21. The headgear assembly of claim 20, wherein each of the rigidised straps are configured to extend from the rear strap and top strap, at a point which is superior to the ears of the patient, through to the patient interface, along a respective side of the patient’s face.

22. The headgear assembly of any one of claims 20 to 21, wherein the rigidised straps each comprise a first end which overlays or sits inferior to the cheekbones of the patient in use, and a second end which is located posterior to the ear of the patient in use.

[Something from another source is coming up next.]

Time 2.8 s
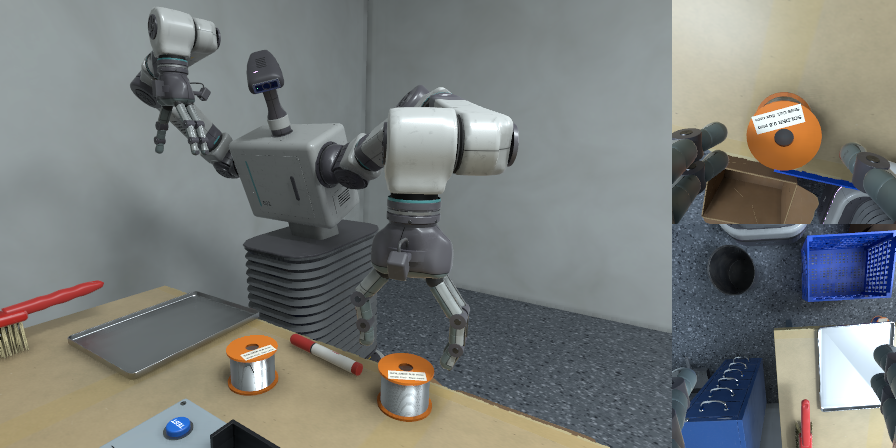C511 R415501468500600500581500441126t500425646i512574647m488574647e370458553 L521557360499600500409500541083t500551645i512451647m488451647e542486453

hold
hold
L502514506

23. A respiratory therapy system, comprising: a positioning and stabilising structure; a patient interface configured to provide a seal with the airways of a patient for delivery of a flow of breathable gas at a positive pressure; a pressure generator configured to generate the flow of breathable gas at a positive pressure; and an air circuit configured to fluidly couple the pressure generator to the patient interface; wherein the positioning and stabilising structure comprises: a rear strap configured to, in use, overlay the occipital bone and/or trapezius muscles at the rear of the patient’s head; a top strap, configured to, in use extend across the head of the patient; at least one rigidised strap as claimed in any one of claims 16 to 19.

24. The respiratory therapy system of claim 23, wherein the patient interface is configured to provide the flow of breathable gas to the oral and nasal passages of the patient.

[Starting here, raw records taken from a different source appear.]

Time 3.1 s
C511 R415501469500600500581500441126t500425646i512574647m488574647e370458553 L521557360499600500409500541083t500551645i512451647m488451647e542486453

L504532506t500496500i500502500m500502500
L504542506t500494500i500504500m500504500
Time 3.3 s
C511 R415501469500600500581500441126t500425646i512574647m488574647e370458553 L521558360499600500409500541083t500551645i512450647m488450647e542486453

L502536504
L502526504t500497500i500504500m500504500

25. A positioning and stabilising structure configured for use in supporting a patient interface in sealing engagement with the face of a patient during delivery of a flow of breathable gas to the nose and mouth of the patient during a respiratory therapy treatment, the positioning and stabilising structure comprising: at least one rear strap configured to, in use, overlay the occipital bone and/or trapezius muscles at the rear of the patient’s head; a top strap, configured to, in use extend across the head of the user; at least one side strap positioned on each side of the positioning and stabilising structure and being configured to connect to the patient interface in use, wherein the at least one side strap is configured to extend from the rear strap and top strap, at a point which is superior to the ears of the patient, through to the patient interface, along a respective side of the patient’s face, wherein the at least one side strap comprises a rigidiser, and wherein the rigi diser extends from a point which is superior to the patient’s ear to a point which is inferior and anterior of the patient’s ear in use.